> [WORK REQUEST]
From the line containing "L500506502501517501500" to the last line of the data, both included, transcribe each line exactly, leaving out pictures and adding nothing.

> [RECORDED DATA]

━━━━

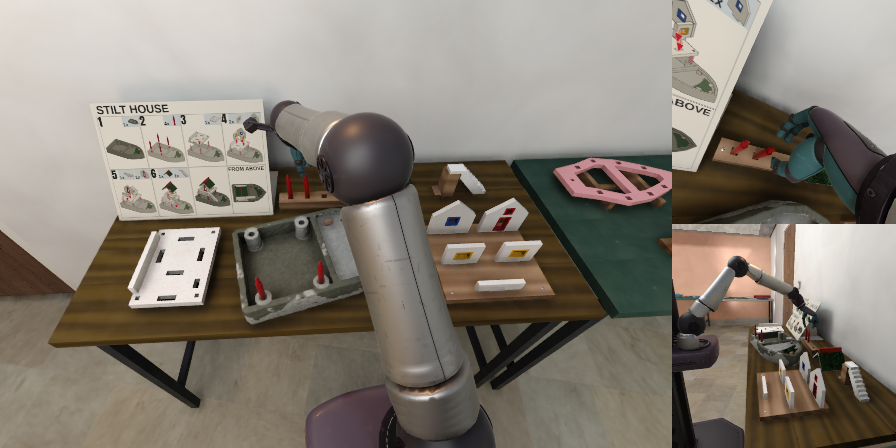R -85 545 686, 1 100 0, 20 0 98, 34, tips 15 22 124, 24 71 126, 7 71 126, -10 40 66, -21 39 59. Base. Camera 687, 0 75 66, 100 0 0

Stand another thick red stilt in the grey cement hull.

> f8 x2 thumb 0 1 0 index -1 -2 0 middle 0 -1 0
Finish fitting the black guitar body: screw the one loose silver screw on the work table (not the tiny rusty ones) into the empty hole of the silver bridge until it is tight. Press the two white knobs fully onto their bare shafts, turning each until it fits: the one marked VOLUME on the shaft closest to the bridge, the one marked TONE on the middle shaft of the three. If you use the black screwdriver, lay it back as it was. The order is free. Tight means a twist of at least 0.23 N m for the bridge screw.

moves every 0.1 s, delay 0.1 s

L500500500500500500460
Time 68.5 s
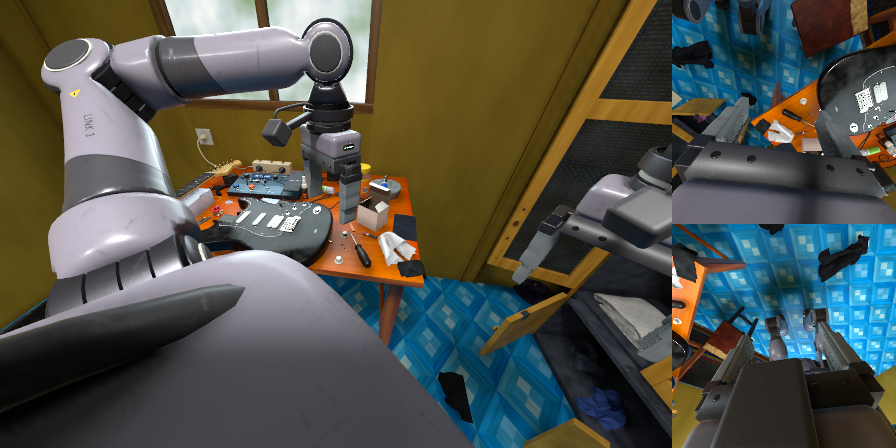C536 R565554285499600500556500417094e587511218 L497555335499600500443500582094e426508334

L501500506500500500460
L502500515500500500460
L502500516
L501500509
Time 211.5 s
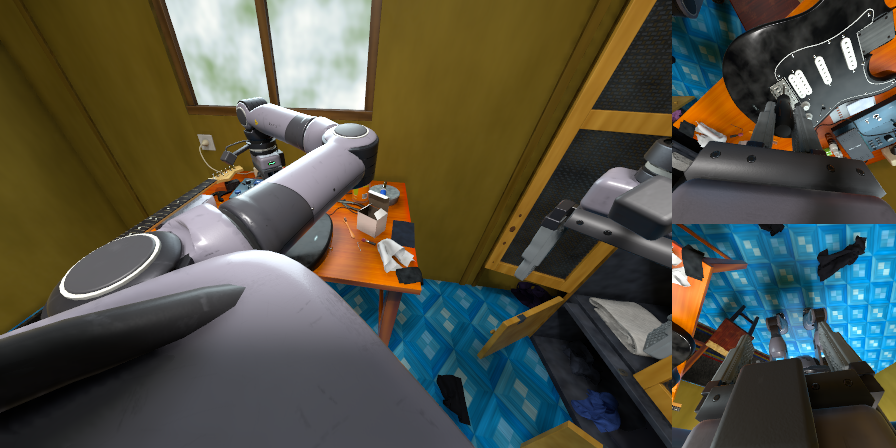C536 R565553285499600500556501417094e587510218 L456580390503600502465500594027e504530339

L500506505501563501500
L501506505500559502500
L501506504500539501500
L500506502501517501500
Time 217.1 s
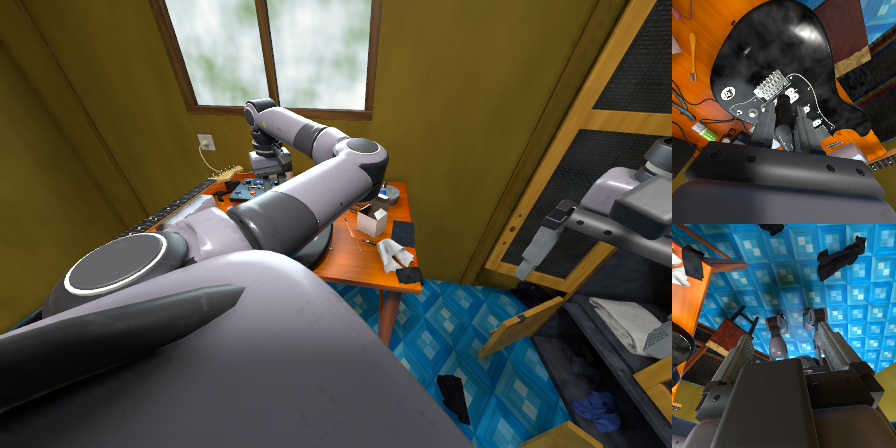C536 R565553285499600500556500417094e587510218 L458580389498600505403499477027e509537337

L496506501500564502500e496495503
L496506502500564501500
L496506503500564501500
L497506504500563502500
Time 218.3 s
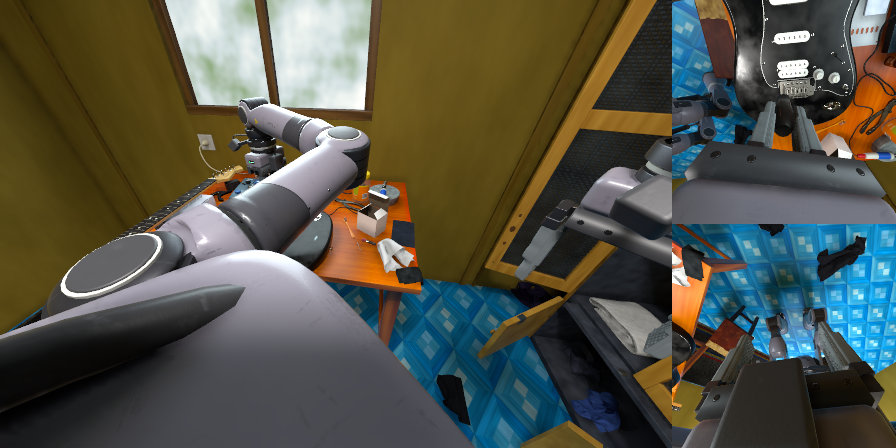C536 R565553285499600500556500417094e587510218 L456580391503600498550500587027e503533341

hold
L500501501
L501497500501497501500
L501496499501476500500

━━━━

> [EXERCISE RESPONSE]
L500506502501517501500
Time 217.1 s
C536 R565553285499600500556500417094e587510218 L458580389498600505403499477027e509537337

L496506501500564502500e496495503
L496506502500564501500
L496506503500564501500
L497506504500563502500
Time 218.3 s
C536 R565553285499600500556500417094e587510218 L456580391503600498550500587027e503533341

hold
L500501501
L501497500501497501500
L501496499501476500500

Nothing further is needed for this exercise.